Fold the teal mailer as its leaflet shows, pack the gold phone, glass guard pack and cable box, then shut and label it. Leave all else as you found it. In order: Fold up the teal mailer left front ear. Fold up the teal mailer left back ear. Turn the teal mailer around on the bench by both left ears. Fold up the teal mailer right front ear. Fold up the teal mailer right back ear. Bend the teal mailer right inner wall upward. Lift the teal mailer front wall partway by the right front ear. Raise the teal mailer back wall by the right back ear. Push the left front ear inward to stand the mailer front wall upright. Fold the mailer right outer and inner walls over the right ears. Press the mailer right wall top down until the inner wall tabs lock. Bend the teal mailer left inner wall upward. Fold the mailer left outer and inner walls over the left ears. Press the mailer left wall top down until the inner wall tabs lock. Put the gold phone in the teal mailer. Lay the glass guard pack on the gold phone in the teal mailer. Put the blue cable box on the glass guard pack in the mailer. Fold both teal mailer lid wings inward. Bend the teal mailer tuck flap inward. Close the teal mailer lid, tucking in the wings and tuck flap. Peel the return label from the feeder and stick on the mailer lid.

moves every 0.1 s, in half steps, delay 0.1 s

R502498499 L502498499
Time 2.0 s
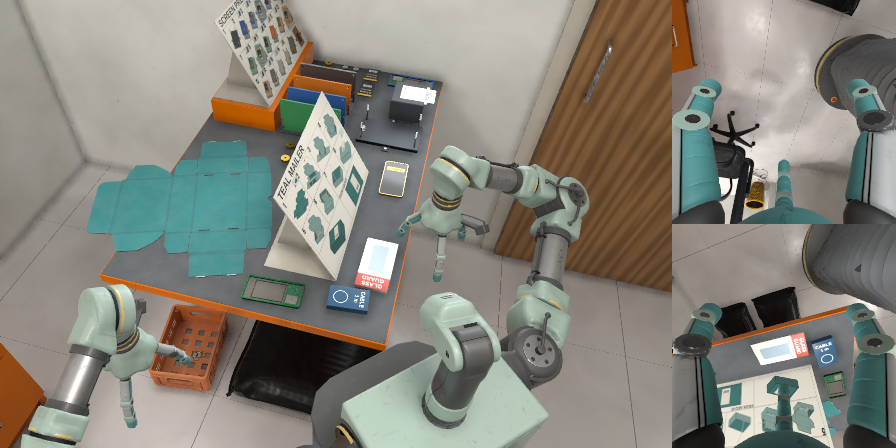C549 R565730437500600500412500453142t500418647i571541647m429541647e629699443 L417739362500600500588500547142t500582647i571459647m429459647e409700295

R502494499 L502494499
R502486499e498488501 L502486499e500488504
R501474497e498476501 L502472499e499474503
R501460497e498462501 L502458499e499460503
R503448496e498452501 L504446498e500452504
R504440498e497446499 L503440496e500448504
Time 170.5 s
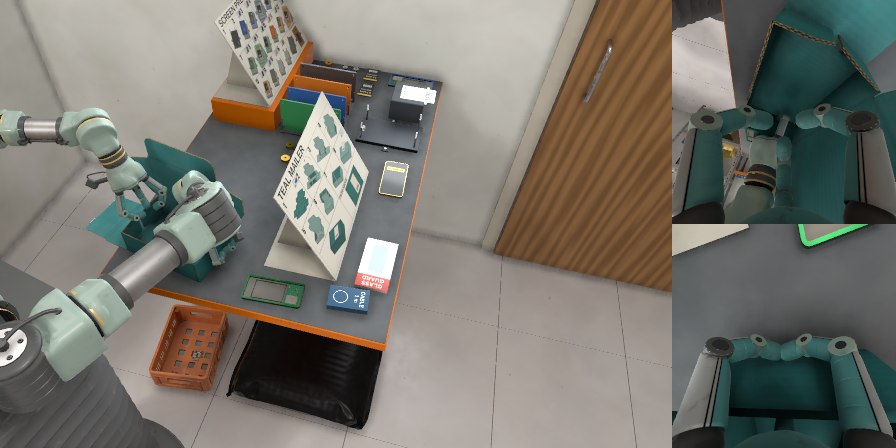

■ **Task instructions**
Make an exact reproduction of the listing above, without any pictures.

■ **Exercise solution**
Fold the teal mailer as its leaflet shows, pack the gold phone, glass guard pack and cable box, then shut and label it. Leave all else as you found it. In order: Fold up the teal mailer left front ear. Fold up the teal mailer left back ear. Turn the teal mailer around on the bench by both left ears. Fold up the teal mailer right front ear. Fold up the teal mailer right back ear. Bend the teal mailer right inner wall upward. Lift the teal mailer front wall partway by the right front ear. Raise the teal mailer back wall by the right back ear. Push the left front ear inward to stand the mailer front wall upright. Fold the mailer right outer and inner walls over the right ears. Press the mailer right wall top down until the inner wall tabs lock. Bend the teal mailer left inner wall upward. Fold the mailer left outer and inner walls over the left ears. Press the mailer left wall top down until the inner wall tabs lock. Put the gold phone in the teal mailer. Lay the glass guard pack on the gold phone in the teal mailer. Put the blue cable box on the glass guard pack in the mailer. Fold both teal mailer lid wings inward. Bend the teal mailer tuck flap inward. Close the teal mailer lid, tucking in the wings and tuck flap. Peel the return label from the feeder and stick on the mailer lid.

moves every 0.1 s, in half steps, delay 0.1 s

R502498499 L502498499
Time 2.0 s
C549 R565730437500600500412500453142t500418647i571541647m429541647e629699443 L417739362500600500588500547142t500582647i571459647m429459647e409700295

R502494499 L502494499
R502486499e498488501 L502486499e500488504
R501474497e498476501 L502472499e499474503
R501460497e498462501 L502458499e499460503
R503448496e498452501 L504446498e500452504
R504440498e497446499 L503440496e500448504
Time 170.5 s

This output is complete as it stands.